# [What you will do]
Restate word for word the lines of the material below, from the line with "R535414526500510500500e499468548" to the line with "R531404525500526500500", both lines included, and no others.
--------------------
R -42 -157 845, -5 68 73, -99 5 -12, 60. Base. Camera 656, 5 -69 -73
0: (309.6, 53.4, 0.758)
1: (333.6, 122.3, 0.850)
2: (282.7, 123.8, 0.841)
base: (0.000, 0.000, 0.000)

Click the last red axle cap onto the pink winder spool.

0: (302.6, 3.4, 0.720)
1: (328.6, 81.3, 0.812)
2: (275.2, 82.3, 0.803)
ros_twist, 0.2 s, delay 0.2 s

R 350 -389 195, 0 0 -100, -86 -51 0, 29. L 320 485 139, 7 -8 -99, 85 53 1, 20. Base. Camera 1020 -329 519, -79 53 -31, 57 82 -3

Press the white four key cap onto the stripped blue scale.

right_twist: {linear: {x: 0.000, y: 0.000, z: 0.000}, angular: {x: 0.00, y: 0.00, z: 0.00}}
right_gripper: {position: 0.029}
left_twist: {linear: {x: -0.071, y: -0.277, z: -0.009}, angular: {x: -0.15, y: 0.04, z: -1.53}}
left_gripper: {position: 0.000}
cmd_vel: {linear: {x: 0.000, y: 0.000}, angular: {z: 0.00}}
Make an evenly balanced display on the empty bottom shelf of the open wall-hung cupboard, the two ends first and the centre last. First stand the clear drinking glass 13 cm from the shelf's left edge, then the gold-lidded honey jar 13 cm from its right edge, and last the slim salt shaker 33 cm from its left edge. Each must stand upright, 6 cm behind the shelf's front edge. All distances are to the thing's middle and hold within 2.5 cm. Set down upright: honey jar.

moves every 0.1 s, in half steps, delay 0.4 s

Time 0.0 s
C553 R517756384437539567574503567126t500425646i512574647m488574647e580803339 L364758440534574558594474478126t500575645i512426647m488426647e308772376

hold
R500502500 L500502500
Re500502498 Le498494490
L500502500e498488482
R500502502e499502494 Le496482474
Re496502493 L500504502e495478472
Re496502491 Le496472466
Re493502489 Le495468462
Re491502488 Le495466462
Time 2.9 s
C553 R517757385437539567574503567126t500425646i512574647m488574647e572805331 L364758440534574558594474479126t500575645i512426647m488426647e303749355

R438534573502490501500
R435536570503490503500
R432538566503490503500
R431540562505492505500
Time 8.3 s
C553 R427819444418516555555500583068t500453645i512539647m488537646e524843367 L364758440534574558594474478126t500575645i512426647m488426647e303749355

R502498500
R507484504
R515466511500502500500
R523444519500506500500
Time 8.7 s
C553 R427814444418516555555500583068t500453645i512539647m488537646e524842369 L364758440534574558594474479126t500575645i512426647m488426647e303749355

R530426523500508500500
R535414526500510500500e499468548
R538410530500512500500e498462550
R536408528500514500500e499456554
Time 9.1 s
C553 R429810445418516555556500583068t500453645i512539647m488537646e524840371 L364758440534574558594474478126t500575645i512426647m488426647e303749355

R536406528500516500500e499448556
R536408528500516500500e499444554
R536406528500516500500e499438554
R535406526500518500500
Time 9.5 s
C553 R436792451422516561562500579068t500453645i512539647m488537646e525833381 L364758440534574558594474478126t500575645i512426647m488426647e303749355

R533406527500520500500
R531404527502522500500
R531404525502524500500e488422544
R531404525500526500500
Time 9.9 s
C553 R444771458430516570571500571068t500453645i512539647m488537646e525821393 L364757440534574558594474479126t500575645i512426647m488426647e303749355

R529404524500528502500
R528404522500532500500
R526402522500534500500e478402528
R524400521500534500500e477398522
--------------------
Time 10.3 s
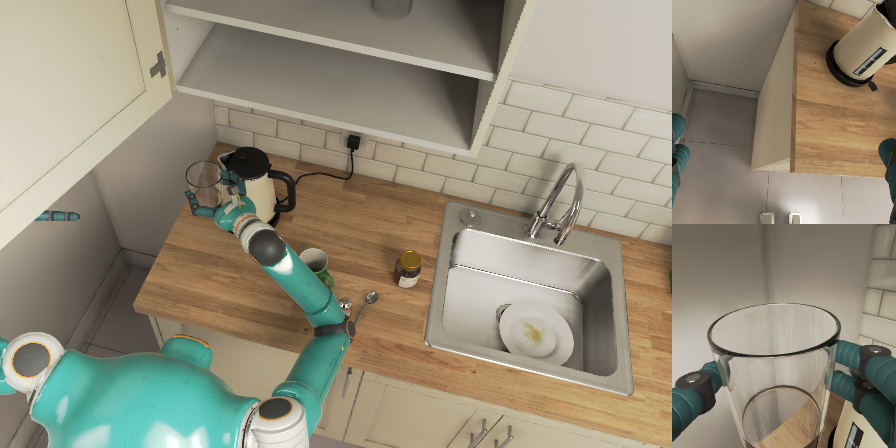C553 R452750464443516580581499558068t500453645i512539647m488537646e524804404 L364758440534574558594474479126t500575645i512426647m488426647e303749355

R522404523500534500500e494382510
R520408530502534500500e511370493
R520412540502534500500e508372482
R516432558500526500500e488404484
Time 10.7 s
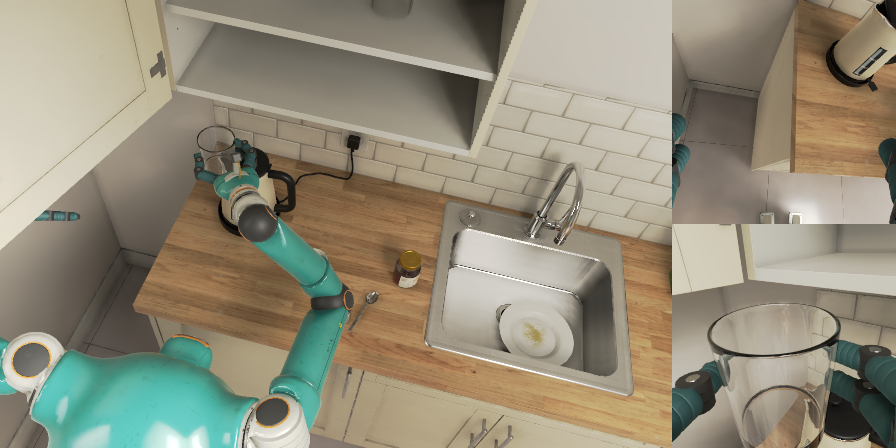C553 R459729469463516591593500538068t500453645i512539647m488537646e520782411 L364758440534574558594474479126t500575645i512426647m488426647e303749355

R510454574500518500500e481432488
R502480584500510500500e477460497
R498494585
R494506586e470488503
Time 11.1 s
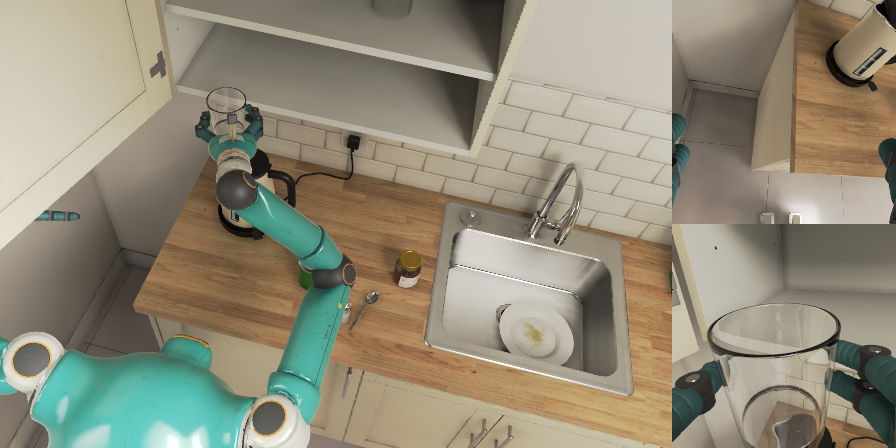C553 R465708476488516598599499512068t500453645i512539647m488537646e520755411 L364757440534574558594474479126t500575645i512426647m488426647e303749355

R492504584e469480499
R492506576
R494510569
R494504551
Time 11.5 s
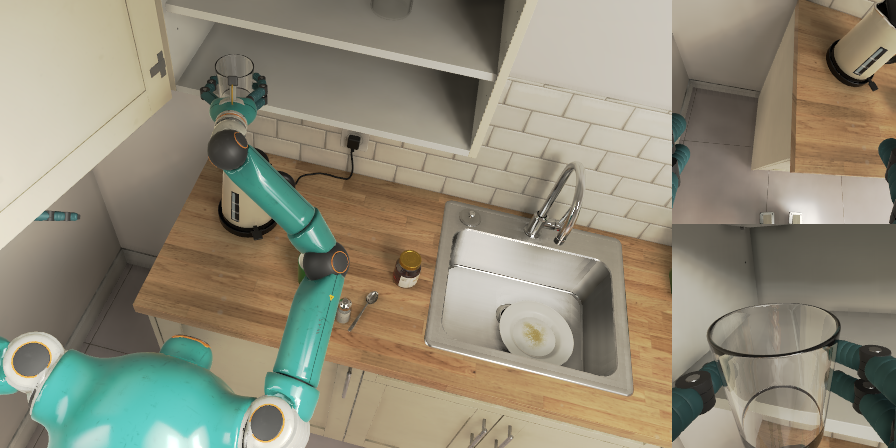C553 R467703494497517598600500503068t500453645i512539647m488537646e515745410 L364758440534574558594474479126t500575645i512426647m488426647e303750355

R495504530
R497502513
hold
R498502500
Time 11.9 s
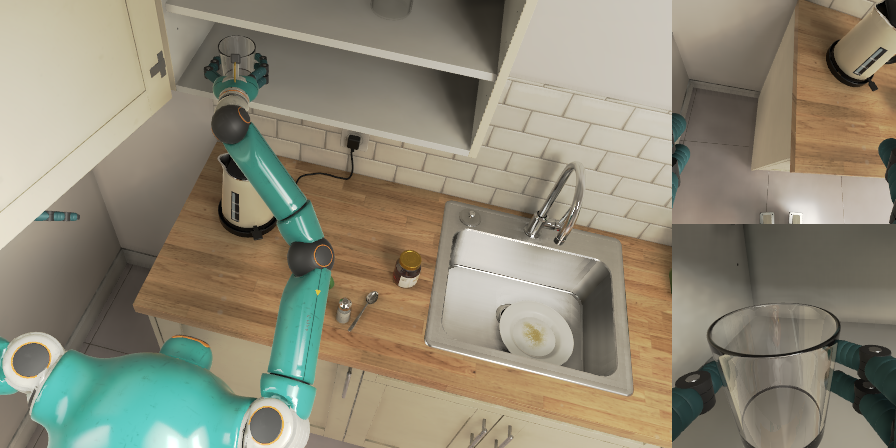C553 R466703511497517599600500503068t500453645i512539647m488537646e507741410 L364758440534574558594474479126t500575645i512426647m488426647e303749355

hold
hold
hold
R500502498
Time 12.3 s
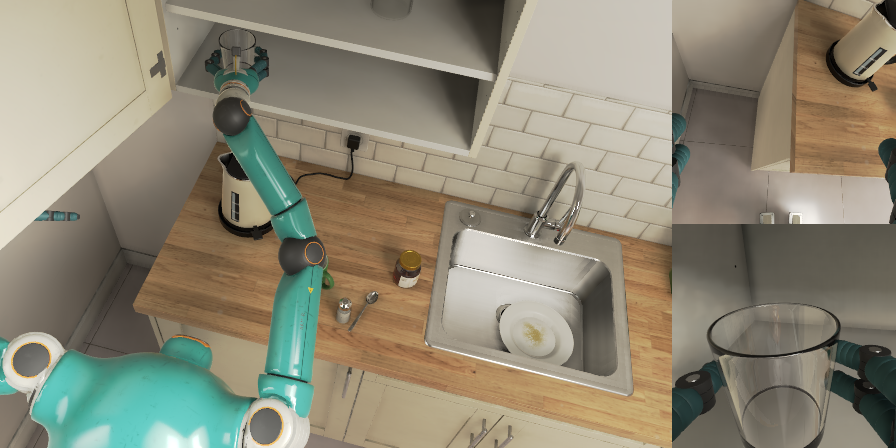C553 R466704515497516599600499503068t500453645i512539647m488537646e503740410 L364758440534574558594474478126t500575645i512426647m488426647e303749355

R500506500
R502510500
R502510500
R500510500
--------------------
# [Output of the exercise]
R535414526500510500500e499468548
R538410530500512500500e498462550
R536408528500514500500e499456554
Time 9.1 s
C553 R429810445418516555556500583068t500453645i512539647m488537646e524840371 L364758440534574558594474478126t500575645i512426647m488426647e303749355

R536406528500516500500e499448556
R536408528500516500500e499444554
R536406528500516500500e499438554
R535406526500518500500
Time 9.5 s
C553 R436792451422516561562500579068t500453645i512539647m488537646e525833381 L364758440534574558594474478126t500575645i512426647m488426647e303749355

R533406527500520500500
R531404527502522500500
R531404525502524500500e488422544
R531404525500526500500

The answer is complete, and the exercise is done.